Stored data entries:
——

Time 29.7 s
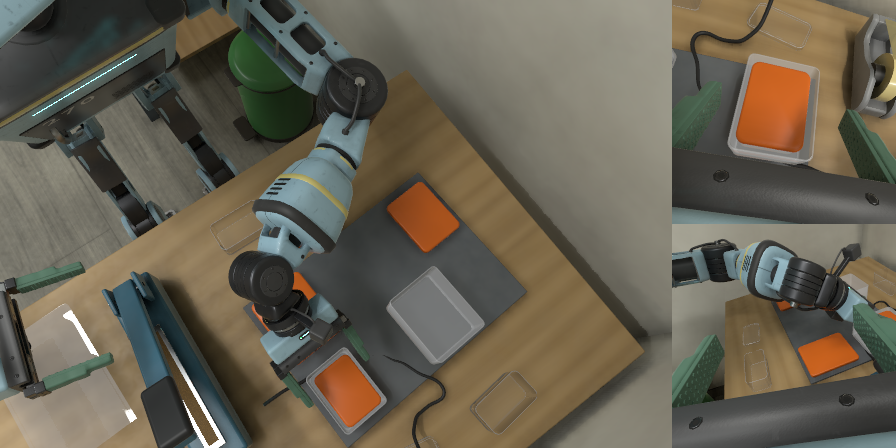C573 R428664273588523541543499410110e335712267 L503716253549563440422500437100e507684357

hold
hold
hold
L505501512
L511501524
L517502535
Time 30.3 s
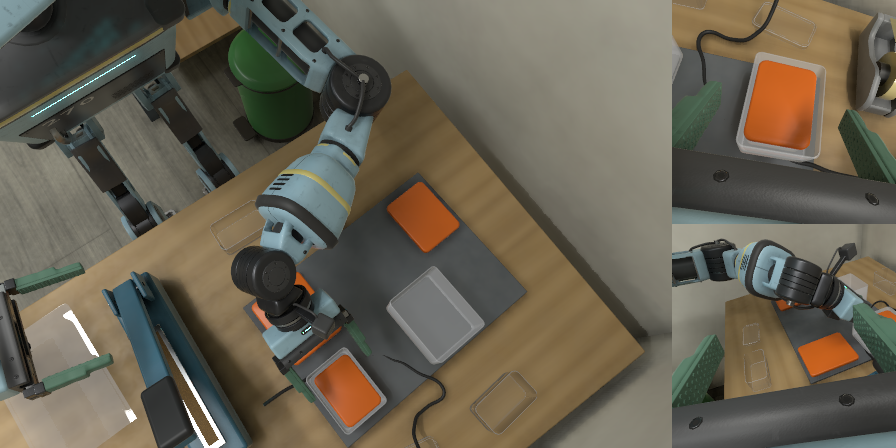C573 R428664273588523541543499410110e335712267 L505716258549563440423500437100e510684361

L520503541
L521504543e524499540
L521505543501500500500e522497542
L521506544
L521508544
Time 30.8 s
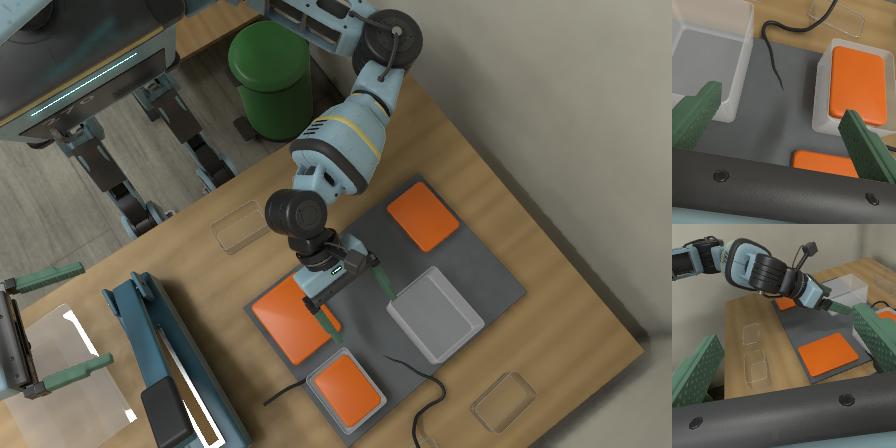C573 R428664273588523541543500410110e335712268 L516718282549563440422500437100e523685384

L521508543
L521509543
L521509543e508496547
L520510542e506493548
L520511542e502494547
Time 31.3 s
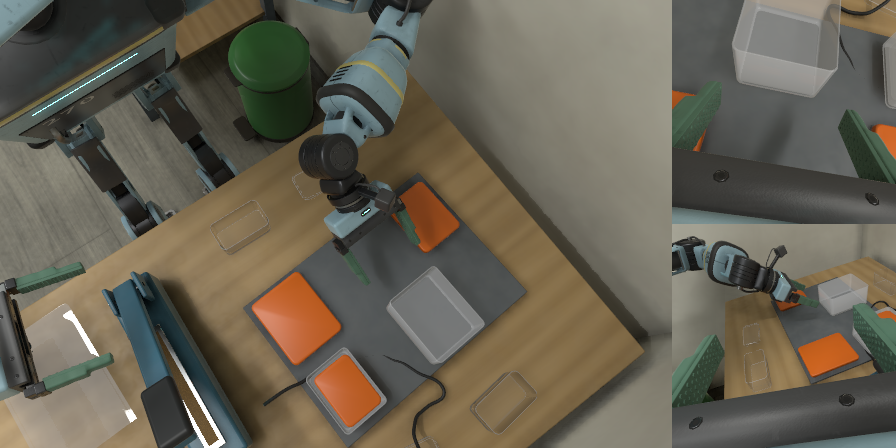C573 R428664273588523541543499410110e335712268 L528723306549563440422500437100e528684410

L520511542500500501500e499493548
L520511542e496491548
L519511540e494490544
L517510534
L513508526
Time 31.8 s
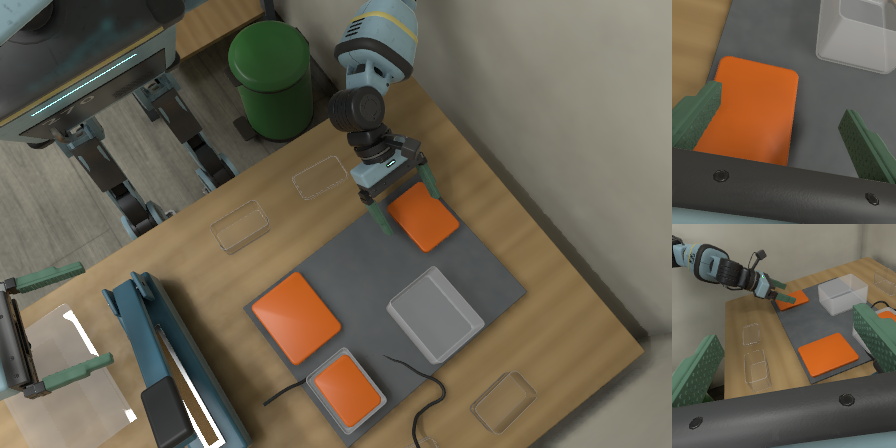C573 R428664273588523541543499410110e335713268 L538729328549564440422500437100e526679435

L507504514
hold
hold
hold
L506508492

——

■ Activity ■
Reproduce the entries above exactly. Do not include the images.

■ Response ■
Time 29.7 s
C573 R428664273588523541543499410110e335712267 L503716253549563440422500437100e507684357

hold
hold
hold
L505501512
L511501524
L517502535
Time 30.3 s
C573 R428664273588523541543499410110e335712267 L505716258549563440423500437100e510684361

L520503541
L521504543e524499540
L521505543501500500500e522497542
L521506544
L521508544
Time 30.8 s
C573 R428664273588523541543500410110e335712268 L516718282549563440422500437100e523685384

L521508543
L521509543
L521509543e508496547
L520510542e506493548
L520511542e502494547
Time 31.3 s
C573 R428664273588523541543499410110e335712268 L528723306549563440422500437100e528684410

L520511542500500501500e499493548
L520511542e496491548
L519511540e494490544
L517510534
L513508526
Time 31.8 s
C573 R428664273588523541543499410110e335713268 L538729328549564440422500437100e526679435

L507504514
hold
hold
hold
L506508492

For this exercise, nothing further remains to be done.